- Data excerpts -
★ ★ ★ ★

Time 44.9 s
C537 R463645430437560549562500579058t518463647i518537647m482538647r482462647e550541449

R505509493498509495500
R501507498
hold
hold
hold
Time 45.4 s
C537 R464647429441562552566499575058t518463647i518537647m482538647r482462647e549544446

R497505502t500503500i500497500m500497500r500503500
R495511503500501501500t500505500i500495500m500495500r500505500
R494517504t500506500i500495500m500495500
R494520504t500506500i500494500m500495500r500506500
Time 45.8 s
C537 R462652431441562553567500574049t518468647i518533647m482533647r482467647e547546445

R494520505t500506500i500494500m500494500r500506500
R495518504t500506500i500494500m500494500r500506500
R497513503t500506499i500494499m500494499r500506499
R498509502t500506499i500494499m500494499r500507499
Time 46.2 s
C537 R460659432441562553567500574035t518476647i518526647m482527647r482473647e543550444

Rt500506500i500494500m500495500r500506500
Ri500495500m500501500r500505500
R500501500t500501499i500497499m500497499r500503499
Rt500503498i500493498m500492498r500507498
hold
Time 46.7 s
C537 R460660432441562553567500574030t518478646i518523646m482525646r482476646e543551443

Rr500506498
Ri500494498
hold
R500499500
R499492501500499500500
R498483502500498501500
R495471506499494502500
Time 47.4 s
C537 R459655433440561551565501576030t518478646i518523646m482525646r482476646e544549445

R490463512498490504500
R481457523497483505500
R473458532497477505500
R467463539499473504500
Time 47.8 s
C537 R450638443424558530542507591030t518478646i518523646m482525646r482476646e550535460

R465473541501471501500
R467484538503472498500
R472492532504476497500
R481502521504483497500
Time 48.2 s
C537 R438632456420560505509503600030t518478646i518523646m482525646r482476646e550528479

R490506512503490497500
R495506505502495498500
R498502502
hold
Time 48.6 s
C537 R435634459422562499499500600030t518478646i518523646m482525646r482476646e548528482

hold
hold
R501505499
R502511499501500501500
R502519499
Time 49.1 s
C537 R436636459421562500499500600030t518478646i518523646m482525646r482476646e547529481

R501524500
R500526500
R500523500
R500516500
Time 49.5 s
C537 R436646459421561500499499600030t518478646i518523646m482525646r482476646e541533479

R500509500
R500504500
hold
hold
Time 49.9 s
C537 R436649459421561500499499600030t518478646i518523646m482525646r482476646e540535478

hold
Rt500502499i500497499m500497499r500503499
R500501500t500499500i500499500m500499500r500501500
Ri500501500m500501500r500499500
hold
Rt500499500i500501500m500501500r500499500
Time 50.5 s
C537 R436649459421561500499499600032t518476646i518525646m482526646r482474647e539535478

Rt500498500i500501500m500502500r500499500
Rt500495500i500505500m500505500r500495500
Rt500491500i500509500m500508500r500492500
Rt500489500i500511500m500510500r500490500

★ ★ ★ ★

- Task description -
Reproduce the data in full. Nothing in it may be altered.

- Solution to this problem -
Time 44.9 s
C537 R463645430437560549562500579058t518463647i518537647m482538647r482462647e550541449

R505509493498509495500
R501507498
hold
hold
hold
Time 45.4 s
C537 R464647429441562552566499575058t518463647i518537647m482538647r482462647e549544446

R497505502t500503500i500497500m500497500r500503500
R495511503500501501500t500505500i500495500m500495500r500505500
R494517504t500506500i500495500m500495500
R494520504t500506500i500494500m500495500r500506500
Time 45.8 s
C537 R462652431441562553567500574049t518468647i518533647m482533647r482467647e547546445

R494520505t500506500i500494500m500494500r500506500
R495518504t500506500i500494500m500494500r500506500
R497513503t500506499i500494499m500494499r500506499
R498509502t500506499i500494499m500494499r500507499
Time 46.2 s
C537 R460659432441562553567500574035t518476647i518526647m482527647r482473647e543550444

Rt500506500i500494500m500495500r500506500
Ri500495500m500501500r500505500
R500501500t500501499i500497499m500497499r500503499
Rt500503498i500493498m500492498r500507498
hold
Time 46.7 s
C537 R460660432441562553567500574030t518478646i518523646m482525646r482476646e543551443

Rr500506498
Ri500494498
hold
R500499500
R499492501500499500500
R498483502500498501500
R495471506499494502500
Time 47.4 s
C537 R459655433440561551565501576030t518478646i518523646m482525646r482476646e544549445

R490463512498490504500
R481457523497483505500
R473458532497477505500
R467463539499473504500
Time 47.8 s
C537 R450638443424558530542507591030t518478646i518523646m482525646r482476646e550535460

R465473541501471501500
R467484538503472498500
R472492532504476497500
R481502521504483497500
Time 48.2 s
C537 R438632456420560505509503600030t518478646i518523646m482525646r482476646e550528479

R490506512503490497500
R495506505502495498500
R498502502
hold
Time 48.6 s
C537 R435634459422562499499500600030t518478646i518523646m482525646r482476646e548528482

hold
hold
R501505499
R502511499501500501500
R502519499
Time 49.1 s
C537 R436636459421562500499500600030t518478646i518523646m482525646r482476646e547529481

R501524500
R500526500
R500523500
R500516500
Time 49.5 s
C537 R436646459421561500499499600030t518478646i518523646m482525646r482476646e541533479

R500509500
R500504500
hold
hold
Time 49.9 s
C537 R436649459421561500499499600030t518478646i518523646m482525646r482476646e540535478

hold
Rt500502499i500497499m500497499r500503499
R500501500t500499500i500499500m500499500r500501500
Ri500501500m500501500r500499500
hold
Rt500499500i500501500m500501500r500499500
Time 50.5 s
C537 R436649459421561500499499600032t518476646i518525646m482526646r482474647e539535478

Rt500498500i500501500m500502500r500499500
Rt500495500i500505500m500505500r500495500
Rt500491500i500509500m500508500r500492500
Rt500489500i500511500m500510500r500490500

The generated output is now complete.